The OLPC 3.0 Tablet is a tablet for poor kids designed by rich people. $100. Solar charged. Not junk, per say, but not relevant to most of us. I really appreciate it for its attempt to computerize the rest of the world.
More BS: Haier made a see through TV. Sharp is making 17 different LCD panels that are bigger than 60 inches, but that's useless because LCDs are too expensive at those sizes. Friends at Televisioninfo.com believe it's a way for Sharp to earn business partners by showing their manufacturing might. I buy that. They're also making battery powered TVs up to 60 inches. This is simply dumb.
Lenovo is making a TV with Android built in. It's not built on Google TV, though, which is Google's interface for TVs? This is a clusterfuck. For Lenovo and for Google. Focus!
Also, too many people are making waterproof computers and tablets. Stop it.
META: For Writers At CES
The first thing I notice every year when I settle into a hotel at CES is that no matter how fancy the hotel, the tap water smells like eggs. They say the memory of smell is powerful although elusive and I use the memory of the smell of the tap water to wake me up when my eyes start glossing over at CES.
Eggs.
CES can buckle a strong man's knees. The quantity of data and visceral noise on the show floor causes many junior reporters to whine and go cross-eyed and sometimes catch a cold from all the hubbub, hand shaking, and fondling of dirty gadgets. This is my 10th year visiting the show. I've learned the key is to wash your hands every 120 minutes and to avoid touching your eyes and nose. Also, to take the monorail, not the cab line. Get a trailer to write from if you can.

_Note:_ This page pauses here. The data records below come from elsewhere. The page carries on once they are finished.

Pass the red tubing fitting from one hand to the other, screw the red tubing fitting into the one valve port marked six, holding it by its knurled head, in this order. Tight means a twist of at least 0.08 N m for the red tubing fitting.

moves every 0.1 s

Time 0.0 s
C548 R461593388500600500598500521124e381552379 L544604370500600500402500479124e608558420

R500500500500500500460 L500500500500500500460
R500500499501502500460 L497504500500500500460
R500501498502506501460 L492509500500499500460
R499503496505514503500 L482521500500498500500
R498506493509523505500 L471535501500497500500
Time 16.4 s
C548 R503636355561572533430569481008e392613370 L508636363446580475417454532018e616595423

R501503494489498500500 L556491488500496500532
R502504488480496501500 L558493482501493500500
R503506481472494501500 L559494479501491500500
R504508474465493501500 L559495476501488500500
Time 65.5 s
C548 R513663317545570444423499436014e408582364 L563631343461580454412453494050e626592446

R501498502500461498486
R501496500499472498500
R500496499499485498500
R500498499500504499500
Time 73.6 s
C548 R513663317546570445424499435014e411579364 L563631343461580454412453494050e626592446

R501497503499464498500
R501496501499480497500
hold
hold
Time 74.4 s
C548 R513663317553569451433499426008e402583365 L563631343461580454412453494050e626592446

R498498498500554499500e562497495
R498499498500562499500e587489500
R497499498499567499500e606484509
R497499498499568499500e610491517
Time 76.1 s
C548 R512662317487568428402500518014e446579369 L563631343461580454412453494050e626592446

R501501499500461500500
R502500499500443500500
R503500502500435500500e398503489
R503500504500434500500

Another key to being at CES as a writer is to avoid worrying about CES's terrible signal to noise ratio and instead, do something about it. Ignore the bullshit, shoot down the overhyped, and focus on the most interesting. If a writer complains about CES and writes 40 posts about it, it's a little hypocritical, no?
The last key is to enjoy Las Vegas with people you only get to see once a year and get into a healthy amount of trouble. Living a fun life and escaping the news machine will give any reporter the time and perspective to think a bit more about what's real in all the manufactured news, in a manufactured show, in a manufactured town filled with mirage. If a writer can do that, they can avoid being part of the problem and get the space to think and write at the pace of a human, not at the pace of a robot.
Quiet is cool.
This post also appears on The Wirecutter, an Atlantic partner site.